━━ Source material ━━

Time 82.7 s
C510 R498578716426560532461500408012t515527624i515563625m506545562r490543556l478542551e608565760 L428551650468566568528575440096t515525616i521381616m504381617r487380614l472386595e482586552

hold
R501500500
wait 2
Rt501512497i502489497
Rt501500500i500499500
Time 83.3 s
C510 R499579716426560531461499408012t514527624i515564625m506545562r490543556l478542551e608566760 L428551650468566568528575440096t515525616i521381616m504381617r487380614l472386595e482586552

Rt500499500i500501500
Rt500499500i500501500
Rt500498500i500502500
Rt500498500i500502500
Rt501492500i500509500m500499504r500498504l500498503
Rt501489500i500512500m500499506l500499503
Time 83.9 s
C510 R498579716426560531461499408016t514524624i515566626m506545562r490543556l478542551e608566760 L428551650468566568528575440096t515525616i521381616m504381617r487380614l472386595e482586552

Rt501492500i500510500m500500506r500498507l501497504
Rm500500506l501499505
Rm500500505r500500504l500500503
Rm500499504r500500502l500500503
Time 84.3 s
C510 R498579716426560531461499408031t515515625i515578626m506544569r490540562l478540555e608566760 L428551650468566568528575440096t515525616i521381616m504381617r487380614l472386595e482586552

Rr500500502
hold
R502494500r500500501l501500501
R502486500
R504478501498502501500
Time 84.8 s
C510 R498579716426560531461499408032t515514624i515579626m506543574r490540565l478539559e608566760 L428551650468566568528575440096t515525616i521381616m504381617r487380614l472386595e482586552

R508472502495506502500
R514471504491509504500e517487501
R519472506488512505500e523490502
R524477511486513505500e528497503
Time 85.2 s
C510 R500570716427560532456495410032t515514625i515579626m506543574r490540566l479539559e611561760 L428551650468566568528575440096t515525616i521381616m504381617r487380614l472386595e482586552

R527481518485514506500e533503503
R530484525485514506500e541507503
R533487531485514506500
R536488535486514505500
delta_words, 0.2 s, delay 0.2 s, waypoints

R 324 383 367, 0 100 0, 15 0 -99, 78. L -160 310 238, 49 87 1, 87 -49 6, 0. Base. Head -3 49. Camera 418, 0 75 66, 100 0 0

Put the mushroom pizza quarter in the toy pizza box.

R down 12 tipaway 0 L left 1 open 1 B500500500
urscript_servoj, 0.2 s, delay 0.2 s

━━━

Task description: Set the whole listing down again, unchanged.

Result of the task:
Time 82.7 s
C510 R498578716426560532461500408012t515527624i515563625m506545562r490543556l478542551e608565760 L428551650468566568528575440096t515525616i521381616m504381617r487380614l472386595e482586552

hold
R501500500
wait 2
Rt501512497i502489497
Rt501500500i500499500
Time 83.3 s
C510 R499579716426560531461499408012t514527624i515564625m506545562r490543556l478542551e608566760 L428551650468566568528575440096t515525616i521381616m504381617r487380614l472386595e482586552

Rt500499500i500501500
Rt500499500i500501500
Rt500498500i500502500
Rt500498500i500502500
Rt501492500i500509500m500499504r500498504l500498503
Rt501489500i500512500m500499506l500499503
Time 83.9 s
C510 R498579716426560531461499408016t514524624i515566626m506545562r490543556l478542551e608566760 L428551650468566568528575440096t515525616i521381616m504381617r487380614l472386595e482586552

Rt501492500i500510500m500500506r500498507l501497504
Rm500500506l501499505
Rm500500505r500500504l500500503
Rm500499504r500500502l500500503
Time 84.3 s
C510 R498579716426560531461499408031t515515625i515578626m506544569r490540562l478540555e608566760 L428551650468566568528575440096t515525616i521381616m504381617r487380614l472386595e482586552

Rr500500502
hold
R502494500r500500501l501500501
R502486500
R504478501498502501500
Time 84.8 s
C510 R498579716426560531461499408032t515514624i515579626m506543574r490540565l478539559e608566760 L428551650468566568528575440096t515525616i521381616m504381617r487380614l472386595e482586552

R508472502495506502500
R514471504491509504500e517487501
R519472506488512505500e523490502
R524477511486513505500e528497503
Time 85.2 s
C510 R500570716427560532456495410032t515514625i515579626m506543574r490540566l479539559e611561760 L428551650468566568528575440096t515525616i521381616m504381617r487380614l472386595e482586552

R527481518485514506500e533503503
R530484525485514506500e541507503
R533487531485514506500
R536488535486514505500
delta_words, 0.2 s, delay 0.2 s, waypoints

R 324 383 367, 0 100 0, 15 0 -99, 78. L -160 310 238, 49 87 1, 87 -49 6, 0. Base. Head -3 49. Camera 418, 0 75 66, 100 0 0

Put the mushroom pizza quarter in the toy pizza box.

R down 12 tipaway 0 L left 1 open 1 B500500500
urscript_servoj, 0.2 s, delay 0.2 s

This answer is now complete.